New investigation confirms Harvey Weinstein always seemed like a fucking creep

By now, everyone has surely heard the seemingly endless number of horrifying sexual misconduct allegations that have been brought against disgraced movie mogul Harvey Weinstein, but in what seems like an attempt to see just how much skin-crawling a person can endure, The Hollywood Reporter decided to dig into Weinstein’s early life and see if he was always the huge creep that so many women have recently accused him of being. Unsurprisingly, it looks like the answer is “yes.”

The story spends a lot of time on Harvey and Bob Weinstein’s parents, with old friends who knew them when they were younger categorizing Max and Miriam Weinstein as “a hectoring mother and ineffectual father.” Apparently, the Weinstein brothers were terrified of their mother, and a childhood friend named Peter Adler says that she was always “drilling a sense of inadequacy” into them that may have contributed to a self-confidence issue that a lot of THR’s interview subjects say Harvey Weinstein has. Adler also says that Weinstein’s “real role model” was a man they called “Uncle Shimmy” who “was a bit of a shyster” in their hometown of Queens who—as THR theorizes—may have taught young Harvey Weinstein that “honesty mattered less than success.”

Adler says that Weinstein didn’t have any luck with dating as a young man “because he was really hideous,” but that apparently started to change when found success as half of a concert promotion company called Harvey And Corky Present. Weinstein was apparently able to book some pretty big acts in Buffalo, where he was living at the time, and he also had “several decent-length relationships.” After a few years, though, Adler says that he started “being an asshole” by ignoring his old friends and treating them “like shit” because “he was the big shot.”

As the concert promotion business continued to take off, Weinstein reportedly started to act like more of a “bully,” verbally and physically pushing people when he got into arguments. One unnamed woman from Buffalo who had some business with Harvey And Corky at the time said he once asked her to wash his back when he was in a tub and later allegedly tried to kiss her and pressured her for a blow job. Later, after the company had gotten into organizing film screenings, Harvey Weinstein and his brother signed on as producers of a low-budget horror movie called The Burning.

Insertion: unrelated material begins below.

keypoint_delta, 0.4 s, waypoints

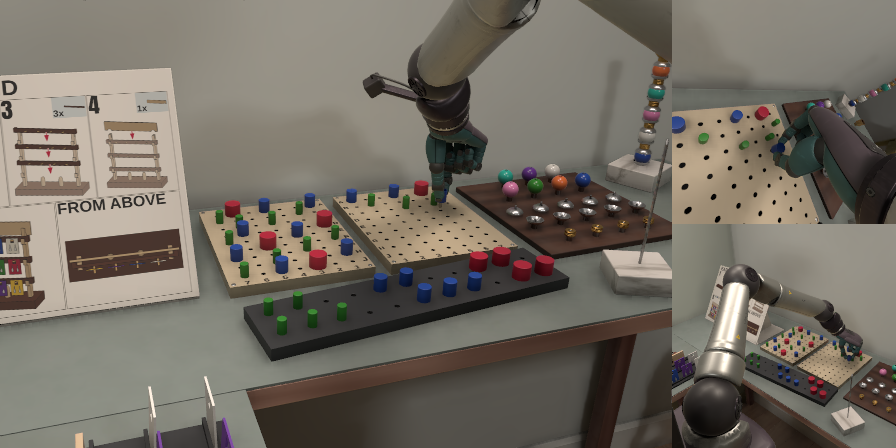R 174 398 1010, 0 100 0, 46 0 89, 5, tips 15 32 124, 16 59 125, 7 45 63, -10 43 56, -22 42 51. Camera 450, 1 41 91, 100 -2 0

Paula Wachowiak, a woman who worked as an intern on the film when she was 24 in 1980, said that she went to Harvey Weinstein’s room at a “modest hotel” once to drop off some checks. She says he answered the door in only a “small towel” and then casually dropped it as they were talking and asked for a massage. Wachowiak left, saying she “fell apart.” Near the end of the shoot, she says Weinstein showed up unannounced one day and gave her a “smarmy” look, asking if seeing him naked was “the high point” of her internship. Years later, when Wachowiak wanted to talk to Bob Weinstein about a movie she made with her husband, she mentioned Harvey “being difficult.” His brother supposedly responded, “Oh, yeah. He’s still like that.”